Challenging Trinity’s Traditional Structural Elegance, the Berkeley Library Celebrates 50 Years

Constructed between 1961 and 1967, the library stands as a grey concrete structure in the midst of neoclassical grandiose.

Robert HoltonContributing Writer

A crisp January morning and under a bright blue sky charred with the trail of a jet rests the Berkeley library. It sits sleepy like a docked vessel in a blocky shipyard, its granite glistening like glitter on the face of a Trinity baller, its large curved glass windows giving rippling reflections of its surroundings. I walk towards it, past the flock of American tourists and country school kids outside the Old Library. As I pass, the booming voice of an American woman rises above the hum of the crowd, she squints at the adjacent Berkeley and exclaims in a brash tone, “now that’s a piece of shit”. Indeed, the Berkeley may not be the most admired building on campus. However, when one looks beyond its bulky mass, it is undeniably beautiful.

Constructed between 1961 and 1967, the Berkeley will celebrate its 50th birthday this year.
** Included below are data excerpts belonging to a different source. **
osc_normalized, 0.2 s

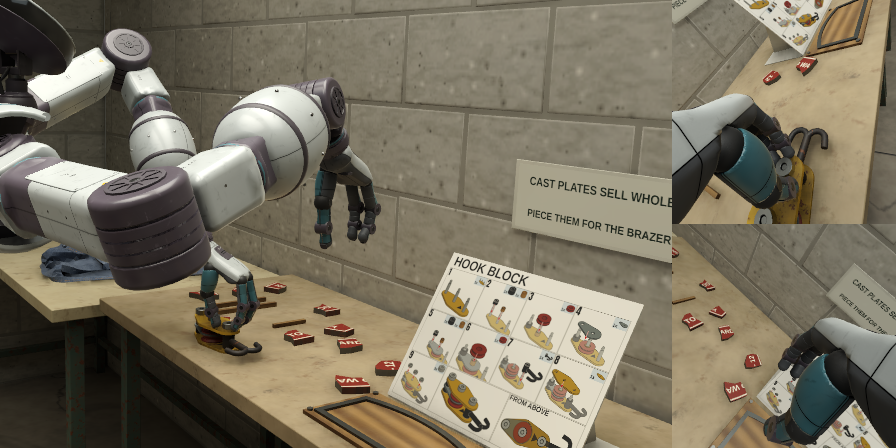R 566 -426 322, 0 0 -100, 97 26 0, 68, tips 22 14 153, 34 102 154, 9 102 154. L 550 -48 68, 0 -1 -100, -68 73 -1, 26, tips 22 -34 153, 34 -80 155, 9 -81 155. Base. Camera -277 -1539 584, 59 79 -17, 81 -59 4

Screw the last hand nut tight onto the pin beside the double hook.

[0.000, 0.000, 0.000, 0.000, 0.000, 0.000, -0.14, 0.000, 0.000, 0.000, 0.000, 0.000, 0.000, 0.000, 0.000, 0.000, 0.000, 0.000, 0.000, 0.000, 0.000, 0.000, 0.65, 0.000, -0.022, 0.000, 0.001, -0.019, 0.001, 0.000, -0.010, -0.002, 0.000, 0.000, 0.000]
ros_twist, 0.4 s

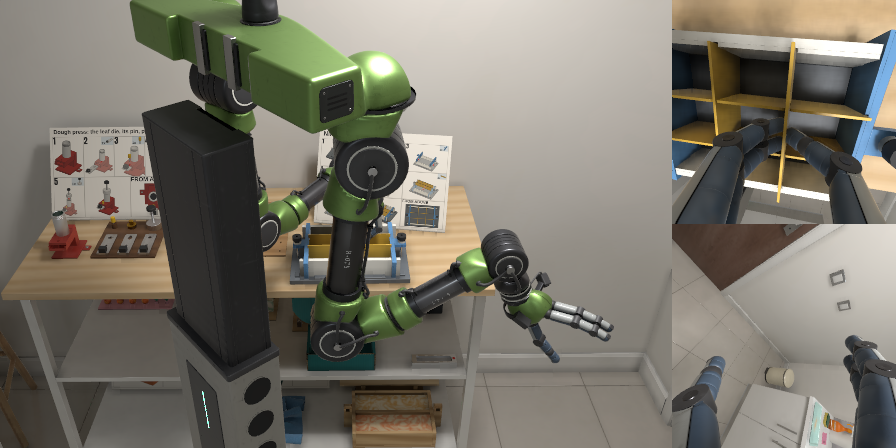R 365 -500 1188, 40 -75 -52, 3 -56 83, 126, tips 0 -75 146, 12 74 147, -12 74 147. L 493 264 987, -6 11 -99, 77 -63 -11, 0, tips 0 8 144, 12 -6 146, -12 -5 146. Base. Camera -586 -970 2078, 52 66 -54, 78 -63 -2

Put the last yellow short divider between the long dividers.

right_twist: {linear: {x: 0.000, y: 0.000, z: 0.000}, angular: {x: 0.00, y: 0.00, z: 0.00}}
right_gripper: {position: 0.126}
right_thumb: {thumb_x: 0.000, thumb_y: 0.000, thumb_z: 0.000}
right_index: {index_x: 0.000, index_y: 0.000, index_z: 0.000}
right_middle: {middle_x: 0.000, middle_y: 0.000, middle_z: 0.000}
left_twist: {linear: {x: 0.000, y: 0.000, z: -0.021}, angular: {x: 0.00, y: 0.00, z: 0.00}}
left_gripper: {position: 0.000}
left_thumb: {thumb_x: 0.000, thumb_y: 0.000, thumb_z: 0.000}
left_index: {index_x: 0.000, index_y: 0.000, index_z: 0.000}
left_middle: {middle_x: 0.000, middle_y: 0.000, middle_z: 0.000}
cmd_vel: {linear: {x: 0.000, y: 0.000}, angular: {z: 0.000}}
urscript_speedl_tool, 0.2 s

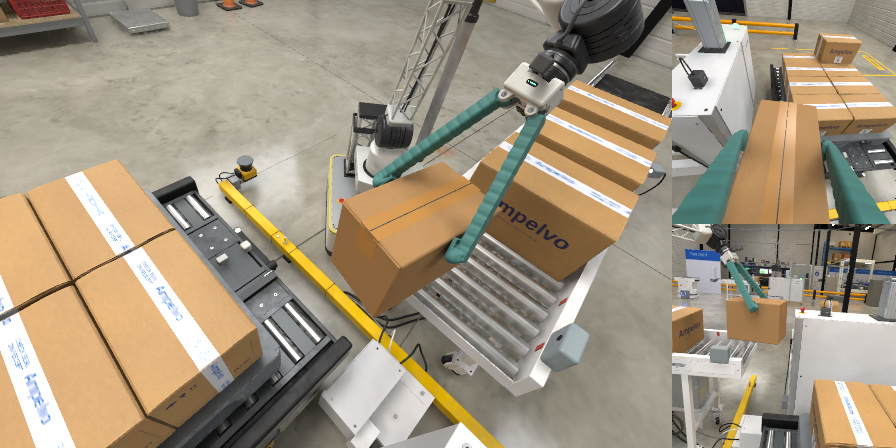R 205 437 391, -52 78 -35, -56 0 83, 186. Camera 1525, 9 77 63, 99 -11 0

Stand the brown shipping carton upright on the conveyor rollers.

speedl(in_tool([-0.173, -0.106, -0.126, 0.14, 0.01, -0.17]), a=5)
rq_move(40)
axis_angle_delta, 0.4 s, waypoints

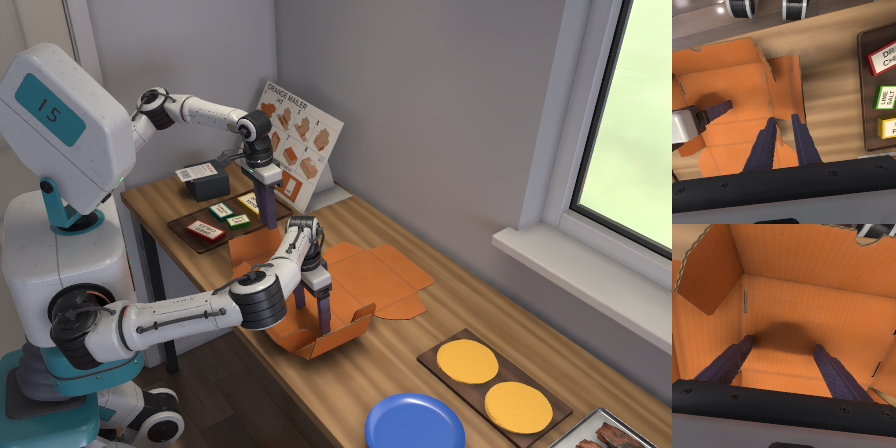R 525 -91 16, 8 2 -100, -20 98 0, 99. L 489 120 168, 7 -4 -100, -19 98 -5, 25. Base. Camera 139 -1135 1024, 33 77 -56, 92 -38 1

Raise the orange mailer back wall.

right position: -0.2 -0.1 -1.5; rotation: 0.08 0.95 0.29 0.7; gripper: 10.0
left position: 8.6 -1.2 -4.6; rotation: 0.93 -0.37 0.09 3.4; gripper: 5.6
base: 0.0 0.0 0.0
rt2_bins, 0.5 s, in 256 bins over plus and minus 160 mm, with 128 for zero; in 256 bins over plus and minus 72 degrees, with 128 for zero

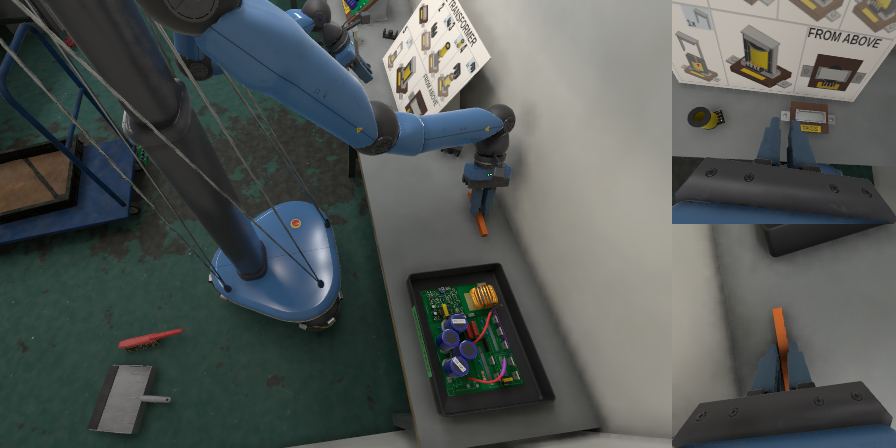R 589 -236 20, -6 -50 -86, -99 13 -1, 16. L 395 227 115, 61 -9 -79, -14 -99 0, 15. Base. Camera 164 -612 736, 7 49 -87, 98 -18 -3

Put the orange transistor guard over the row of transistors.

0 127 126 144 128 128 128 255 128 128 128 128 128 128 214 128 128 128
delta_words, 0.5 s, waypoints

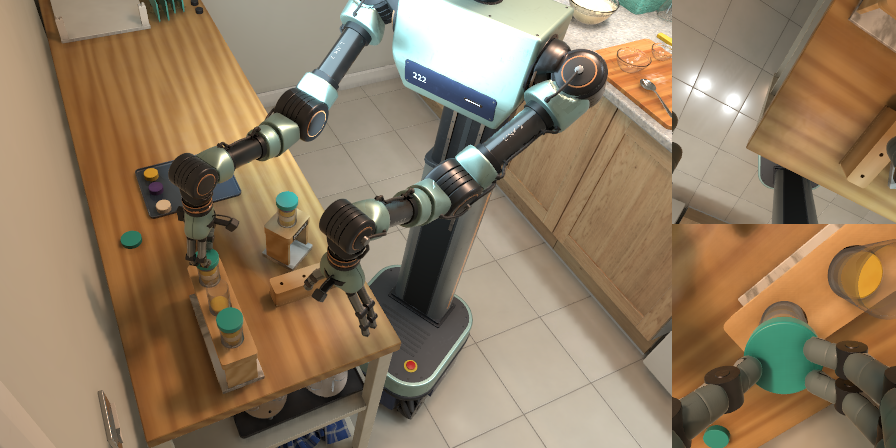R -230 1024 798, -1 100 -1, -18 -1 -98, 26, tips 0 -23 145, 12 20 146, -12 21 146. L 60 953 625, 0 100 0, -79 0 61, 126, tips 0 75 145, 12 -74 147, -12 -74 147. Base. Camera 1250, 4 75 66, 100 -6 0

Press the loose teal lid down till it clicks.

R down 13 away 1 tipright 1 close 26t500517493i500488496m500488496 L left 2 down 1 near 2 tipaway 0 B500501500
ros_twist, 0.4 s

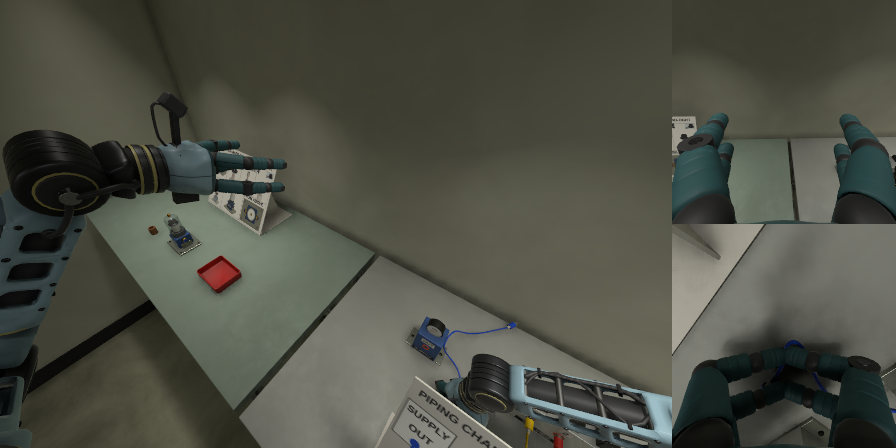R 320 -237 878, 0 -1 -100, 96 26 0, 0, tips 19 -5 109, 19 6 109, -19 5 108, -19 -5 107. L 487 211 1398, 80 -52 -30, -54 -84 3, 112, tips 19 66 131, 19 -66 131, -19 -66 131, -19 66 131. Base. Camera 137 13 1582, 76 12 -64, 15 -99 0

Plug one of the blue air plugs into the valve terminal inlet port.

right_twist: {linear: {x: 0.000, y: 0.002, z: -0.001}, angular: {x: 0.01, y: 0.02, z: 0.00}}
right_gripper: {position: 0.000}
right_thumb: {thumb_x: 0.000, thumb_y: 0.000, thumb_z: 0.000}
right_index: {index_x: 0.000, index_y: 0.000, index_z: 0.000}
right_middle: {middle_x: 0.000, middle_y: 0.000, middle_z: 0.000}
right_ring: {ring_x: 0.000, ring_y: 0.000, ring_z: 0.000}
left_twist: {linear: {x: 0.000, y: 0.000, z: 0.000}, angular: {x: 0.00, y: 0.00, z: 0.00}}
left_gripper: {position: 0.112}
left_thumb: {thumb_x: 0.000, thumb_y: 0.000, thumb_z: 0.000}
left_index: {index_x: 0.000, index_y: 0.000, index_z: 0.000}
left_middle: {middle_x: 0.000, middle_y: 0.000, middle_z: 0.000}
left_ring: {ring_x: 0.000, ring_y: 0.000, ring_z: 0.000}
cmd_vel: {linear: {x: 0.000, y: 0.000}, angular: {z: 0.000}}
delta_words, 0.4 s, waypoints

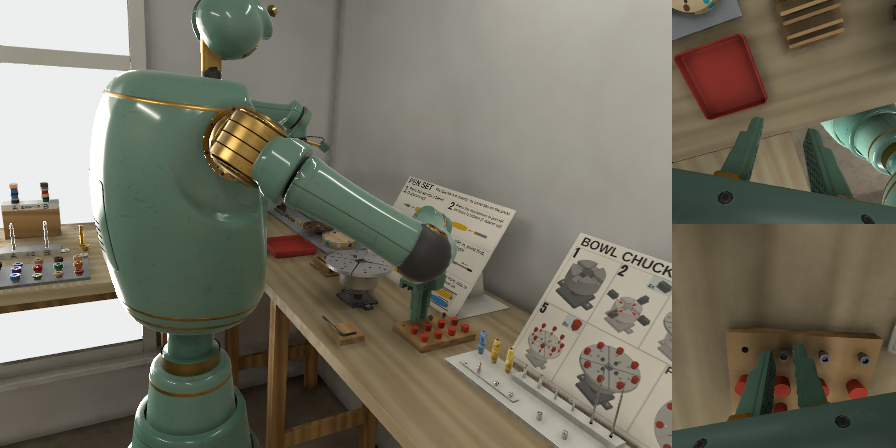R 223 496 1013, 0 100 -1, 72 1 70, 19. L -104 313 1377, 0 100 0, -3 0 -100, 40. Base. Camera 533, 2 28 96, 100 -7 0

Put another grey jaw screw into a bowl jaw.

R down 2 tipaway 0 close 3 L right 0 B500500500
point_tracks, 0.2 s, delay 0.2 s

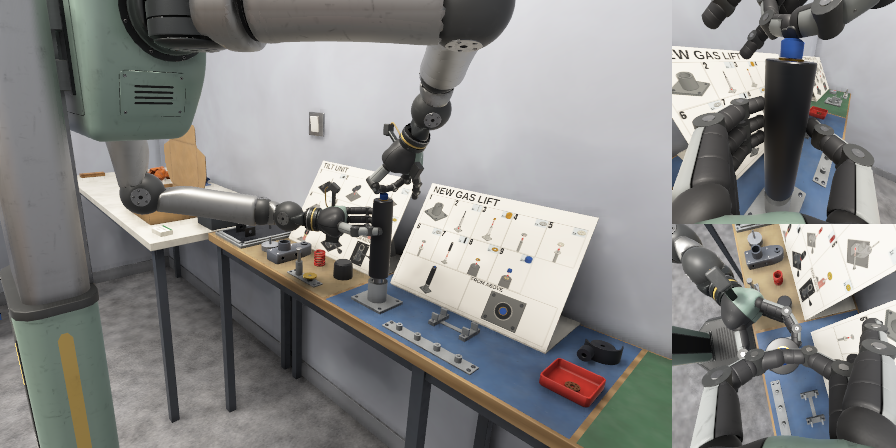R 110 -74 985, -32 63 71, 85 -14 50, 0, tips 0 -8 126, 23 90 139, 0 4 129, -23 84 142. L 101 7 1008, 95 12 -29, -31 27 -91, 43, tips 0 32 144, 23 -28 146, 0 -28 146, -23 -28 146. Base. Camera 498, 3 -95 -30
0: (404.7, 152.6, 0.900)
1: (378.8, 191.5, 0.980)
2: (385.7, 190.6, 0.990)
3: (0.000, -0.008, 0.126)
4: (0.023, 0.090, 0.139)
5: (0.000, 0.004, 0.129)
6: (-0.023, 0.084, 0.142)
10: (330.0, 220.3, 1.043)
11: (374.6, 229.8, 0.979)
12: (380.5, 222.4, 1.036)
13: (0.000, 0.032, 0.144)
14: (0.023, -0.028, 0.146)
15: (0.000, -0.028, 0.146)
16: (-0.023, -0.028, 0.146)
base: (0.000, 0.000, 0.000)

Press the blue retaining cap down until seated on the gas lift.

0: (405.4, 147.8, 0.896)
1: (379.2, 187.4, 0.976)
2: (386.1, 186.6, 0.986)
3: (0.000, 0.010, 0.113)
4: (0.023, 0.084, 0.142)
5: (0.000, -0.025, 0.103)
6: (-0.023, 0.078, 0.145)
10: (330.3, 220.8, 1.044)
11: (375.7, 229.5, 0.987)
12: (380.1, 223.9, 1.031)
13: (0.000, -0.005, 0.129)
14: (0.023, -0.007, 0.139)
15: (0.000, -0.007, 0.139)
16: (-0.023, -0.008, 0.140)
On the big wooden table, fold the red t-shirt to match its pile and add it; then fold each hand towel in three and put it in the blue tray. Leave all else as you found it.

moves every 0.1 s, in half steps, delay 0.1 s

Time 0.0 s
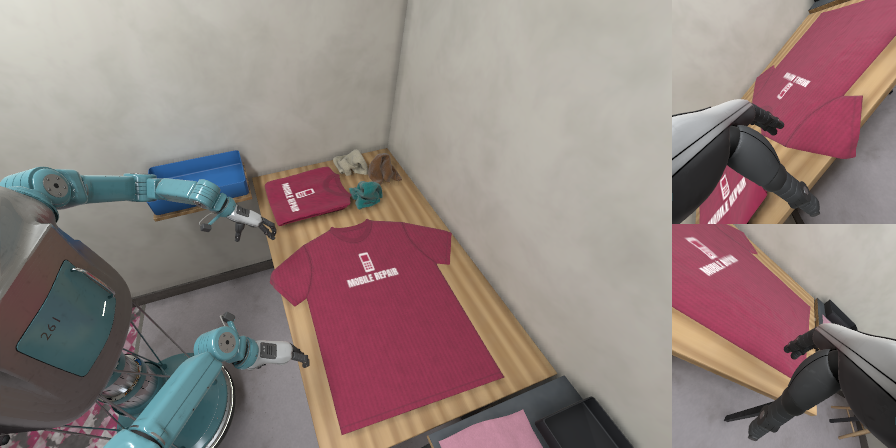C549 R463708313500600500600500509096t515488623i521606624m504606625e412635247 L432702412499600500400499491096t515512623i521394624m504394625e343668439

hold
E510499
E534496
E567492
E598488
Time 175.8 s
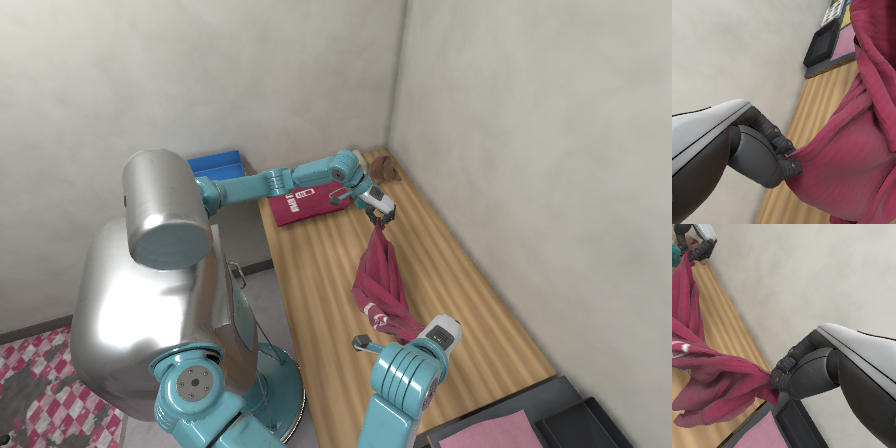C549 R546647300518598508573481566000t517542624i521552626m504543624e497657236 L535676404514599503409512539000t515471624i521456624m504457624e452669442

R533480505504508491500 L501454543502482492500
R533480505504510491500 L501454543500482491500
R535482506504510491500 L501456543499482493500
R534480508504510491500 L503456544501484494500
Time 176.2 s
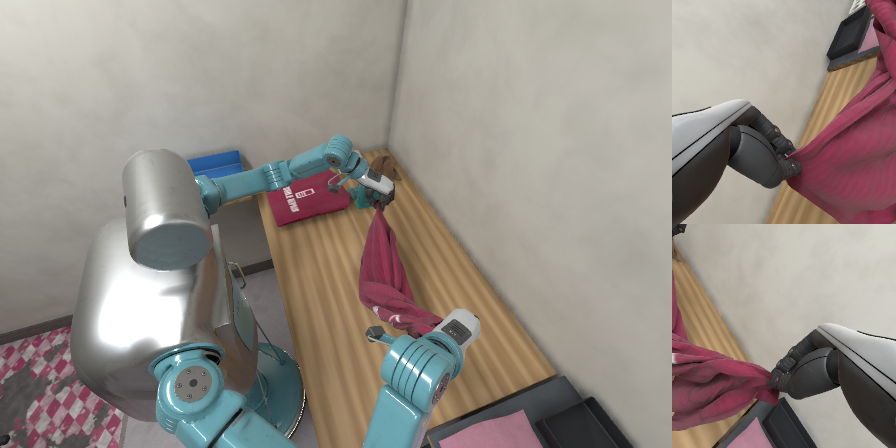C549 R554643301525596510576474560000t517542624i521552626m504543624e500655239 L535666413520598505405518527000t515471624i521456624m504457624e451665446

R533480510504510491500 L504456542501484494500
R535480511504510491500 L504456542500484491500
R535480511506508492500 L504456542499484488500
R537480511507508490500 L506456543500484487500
It was built with a view to accommodate the ever-increasing Trinity student body and designed by Paul Koralek of Ahrends, Burton and Koralek. The Berkeley exemplifies the aptly named Brutalist style of architecture, a distinctive and often unadmired style of the 20th century. Yet admiration is what this building deserves. Positioned behind the line of the Old Library and the Museum Building, Koralek skilfully ignites a conversation between old and new through his use of building materials.

Sheathed in Wicklow granite, the Berkeley concurs with the established structures on campus. Indeed, its scale and proportions are reminiscent of the neighbouring Museum Building. However, it is not like the others. The Berkeley is a lone wolf venturing into uncharted architectural territory, undoubtedly challenging Trinity’s traditional ways. Bright, local concrete was poured into giant wooden casts, lending a sumptuous textural finish to the building. Bespoke cockpit-like windows glorify the first floor and frame the less famed beauty spots of campus. The use of concrete is maintained within the library in the form of angular desks, pillars and chalky polished flooring. An undulating lead roof crowns the structure like an icy blue mountain range rising towards the heavens.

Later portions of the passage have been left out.